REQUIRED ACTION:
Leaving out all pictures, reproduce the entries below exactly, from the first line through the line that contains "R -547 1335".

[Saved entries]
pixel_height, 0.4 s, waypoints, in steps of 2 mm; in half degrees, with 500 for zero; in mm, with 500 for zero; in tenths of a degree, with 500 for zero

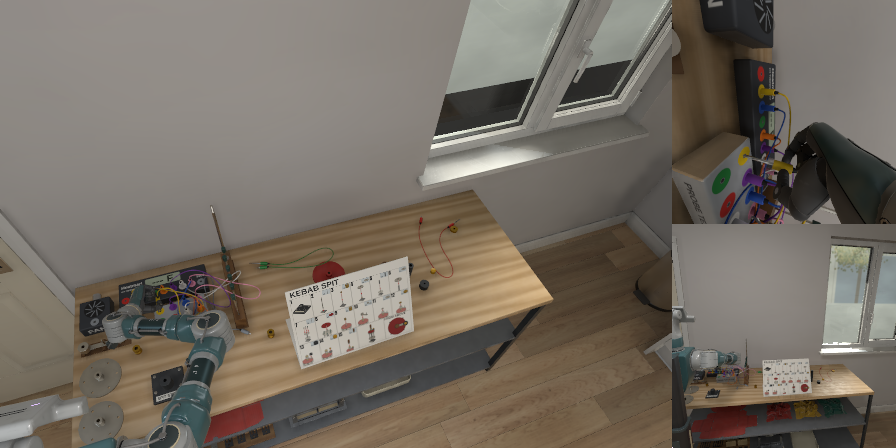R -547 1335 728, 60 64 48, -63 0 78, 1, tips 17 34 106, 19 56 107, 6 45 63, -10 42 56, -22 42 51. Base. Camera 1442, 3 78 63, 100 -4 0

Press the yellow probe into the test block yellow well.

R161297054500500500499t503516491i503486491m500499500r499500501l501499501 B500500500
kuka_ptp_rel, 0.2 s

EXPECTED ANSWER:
pixel_height, 0.4 s, waypoints, in steps of 2 mm; in half degrees, with 500 for zero; in mm, with 500 for zero; in tenths of a degree, with 500 for zero

R -547 1335 728, 60 64 48, -63 0 78, 1, tips 17 34 106, 19 56 107, 6 45 63, -10 42 56, -22 42 51. Base. Camera 1442, 3 78 63, 100 -4 0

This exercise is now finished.